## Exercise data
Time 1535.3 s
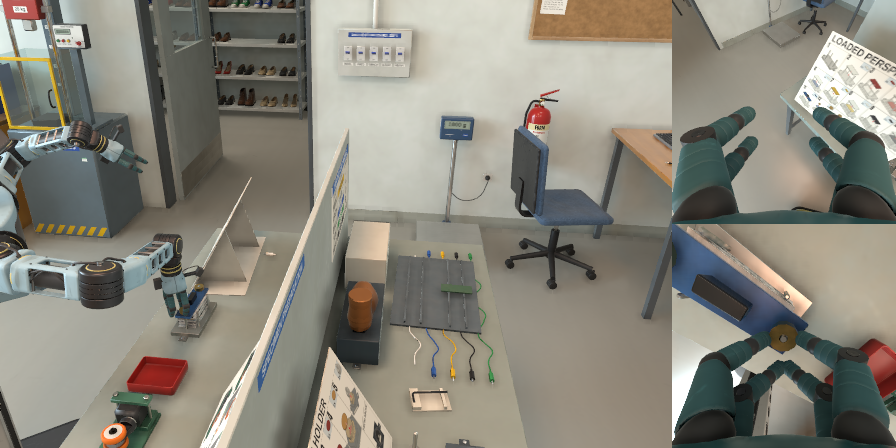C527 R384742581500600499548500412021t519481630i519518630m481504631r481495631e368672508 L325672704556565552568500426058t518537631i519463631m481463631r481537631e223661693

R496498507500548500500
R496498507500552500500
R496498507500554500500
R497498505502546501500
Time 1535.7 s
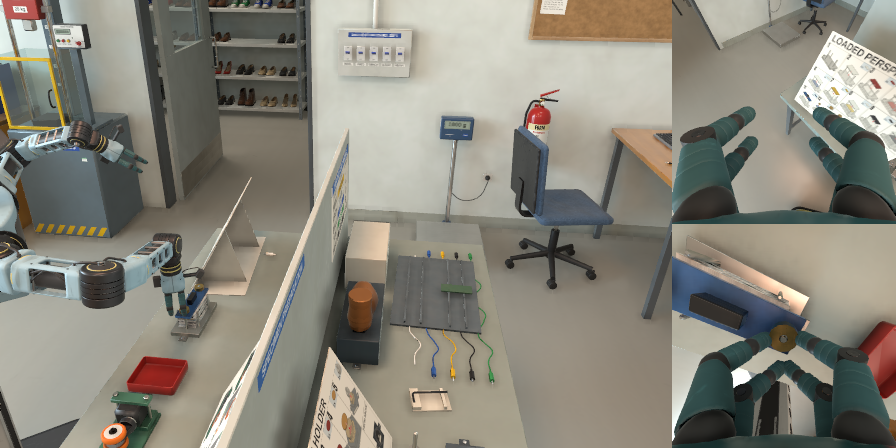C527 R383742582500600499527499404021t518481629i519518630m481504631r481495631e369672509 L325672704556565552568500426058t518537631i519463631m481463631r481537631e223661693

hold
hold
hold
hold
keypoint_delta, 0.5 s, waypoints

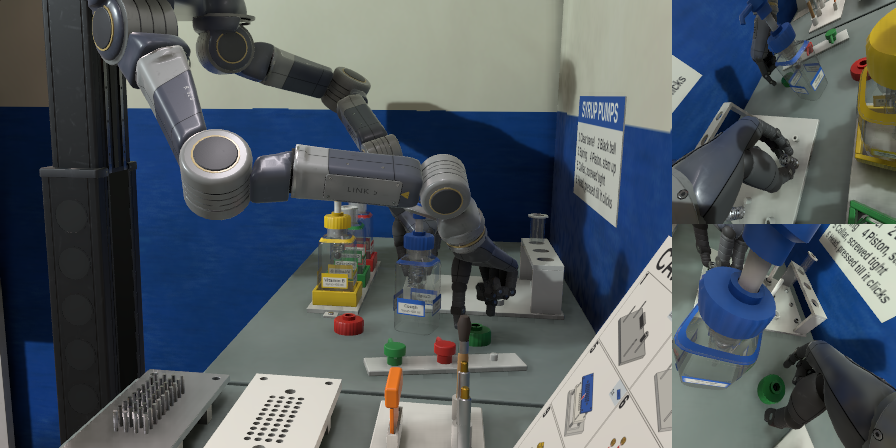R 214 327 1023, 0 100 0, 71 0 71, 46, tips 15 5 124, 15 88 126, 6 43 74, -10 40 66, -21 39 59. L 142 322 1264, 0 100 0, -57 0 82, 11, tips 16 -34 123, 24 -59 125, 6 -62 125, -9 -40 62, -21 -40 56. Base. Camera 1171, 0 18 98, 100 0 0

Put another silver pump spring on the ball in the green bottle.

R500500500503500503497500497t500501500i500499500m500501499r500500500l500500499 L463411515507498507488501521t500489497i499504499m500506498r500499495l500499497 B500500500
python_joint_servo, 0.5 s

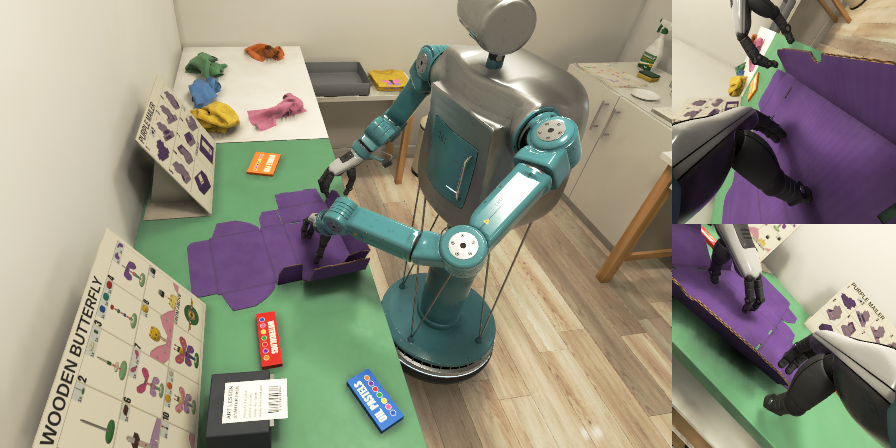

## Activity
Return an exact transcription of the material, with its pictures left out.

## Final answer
Time 1535.3 s
C527 R384742581500600499548500412021t519481630i519518630m481504631r481495631e368672508 L325672704556565552568500426058t518537631i519463631m481463631r481537631e223661693

R496498507500548500500
R496498507500552500500
R496498507500554500500
R497498505502546501500
Time 1535.7 s
C527 R383742582500600499527499404021t518481629i519518630m481504631r481495631e369672509 L325672704556565552568500426058t518537631i519463631m481463631r481537631e223661693

hold
hold
hold
hold
keypoint_delta, 0.5 s, waypoints

R 214 327 1023, 0 100 0, 71 0 71, 46, tips 15 5 124, 15 88 126, 6 43 74, -10 40 66, -21 39 59. L 142 322 1264, 0 100 0, -57 0 82, 11, tips 16 -34 123, 24 -59 125, 6 -62 125, -9 -40 62, -21 -40 56. Base. Camera 1171, 0 18 98, 100 0 0

Put another silver pump spring on the ball in the green bottle.

R500500500503500503497500497t500501500i500499500m500501499r500500500l500500499 L463411515507498507488501521t500489497i499504499m500506498r500499495l500499497 B500500500
python_joint_servo, 0.5 s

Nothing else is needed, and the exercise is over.